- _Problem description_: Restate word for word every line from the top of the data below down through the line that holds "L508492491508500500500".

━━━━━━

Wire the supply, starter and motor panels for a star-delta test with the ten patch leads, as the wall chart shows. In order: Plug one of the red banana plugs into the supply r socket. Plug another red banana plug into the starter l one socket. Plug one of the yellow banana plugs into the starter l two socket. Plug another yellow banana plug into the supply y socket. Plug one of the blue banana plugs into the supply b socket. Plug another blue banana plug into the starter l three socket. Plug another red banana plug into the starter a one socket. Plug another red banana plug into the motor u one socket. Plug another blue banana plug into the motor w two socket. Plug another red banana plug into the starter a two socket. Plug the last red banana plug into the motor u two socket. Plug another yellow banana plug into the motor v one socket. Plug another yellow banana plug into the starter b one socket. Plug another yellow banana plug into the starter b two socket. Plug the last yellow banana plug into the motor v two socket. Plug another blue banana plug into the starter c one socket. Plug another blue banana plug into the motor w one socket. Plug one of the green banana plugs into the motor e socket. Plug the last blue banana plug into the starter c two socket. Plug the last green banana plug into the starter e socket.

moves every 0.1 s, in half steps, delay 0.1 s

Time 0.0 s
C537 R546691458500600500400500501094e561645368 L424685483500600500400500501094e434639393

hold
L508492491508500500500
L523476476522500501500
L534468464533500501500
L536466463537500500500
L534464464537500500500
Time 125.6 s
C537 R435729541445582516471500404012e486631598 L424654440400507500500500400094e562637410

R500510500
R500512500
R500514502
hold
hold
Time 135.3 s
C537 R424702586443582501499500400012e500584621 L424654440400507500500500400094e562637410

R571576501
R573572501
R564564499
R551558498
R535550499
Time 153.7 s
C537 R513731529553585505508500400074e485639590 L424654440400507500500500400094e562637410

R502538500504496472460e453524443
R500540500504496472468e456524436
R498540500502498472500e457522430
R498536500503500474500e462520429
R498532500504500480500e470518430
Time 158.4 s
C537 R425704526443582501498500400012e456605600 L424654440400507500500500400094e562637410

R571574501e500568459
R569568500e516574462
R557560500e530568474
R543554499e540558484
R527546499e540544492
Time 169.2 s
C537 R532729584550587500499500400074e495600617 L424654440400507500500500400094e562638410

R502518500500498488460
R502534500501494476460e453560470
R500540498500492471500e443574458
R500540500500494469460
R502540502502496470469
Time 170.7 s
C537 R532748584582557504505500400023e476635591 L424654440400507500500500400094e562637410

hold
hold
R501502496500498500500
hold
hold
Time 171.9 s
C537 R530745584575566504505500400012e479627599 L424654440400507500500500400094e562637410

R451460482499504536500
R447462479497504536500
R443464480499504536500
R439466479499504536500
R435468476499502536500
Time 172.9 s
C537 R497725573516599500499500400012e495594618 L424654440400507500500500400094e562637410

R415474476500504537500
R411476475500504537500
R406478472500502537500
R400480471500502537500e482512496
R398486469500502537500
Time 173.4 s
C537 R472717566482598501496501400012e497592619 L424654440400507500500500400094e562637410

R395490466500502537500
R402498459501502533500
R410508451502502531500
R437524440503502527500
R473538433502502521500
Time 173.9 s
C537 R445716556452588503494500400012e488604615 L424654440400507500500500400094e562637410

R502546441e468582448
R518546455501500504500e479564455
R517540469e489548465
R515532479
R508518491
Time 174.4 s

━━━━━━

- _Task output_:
Wire the supply, starter and motor panels for a star-delta test with the ten patch leads, as the wall chart shows. In order: Plug one of the red banana plugs into the supply r socket. Plug another red banana plug into the starter l one socket. Plug one of the yellow banana plugs into the starter l two socket. Plug another yellow banana plug into the supply y socket. Plug one of the blue banana plugs into the supply b socket. Plug another blue banana plug into the starter l three socket. Plug another red banana plug into the starter a one socket. Plug another red banana plug into the motor u one socket. Plug another blue banana plug into the motor w two socket. Plug another red banana plug into the starter a two socket. Plug the last red banana plug into the motor u two socket. Plug another yellow banana plug into the motor v one socket. Plug another yellow banana plug into the starter b one socket. Plug another yellow banana plug into the starter b two socket. Plug the last yellow banana plug into the motor v two socket. Plug another blue banana plug into the starter c one socket. Plug another blue banana plug into the motor w one socket. Plug one of the green banana plugs into the motor e socket. Plug the last blue banana plug into the starter c two socket. Plug the last green banana plug into the starter e socket.

moves every 0.1 s, in half steps, delay 0.1 s

Time 0.0 s
C537 R546691458500600500400500501094e561645368 L424685483500600500400500501094e434639393

hold
L508492491508500500500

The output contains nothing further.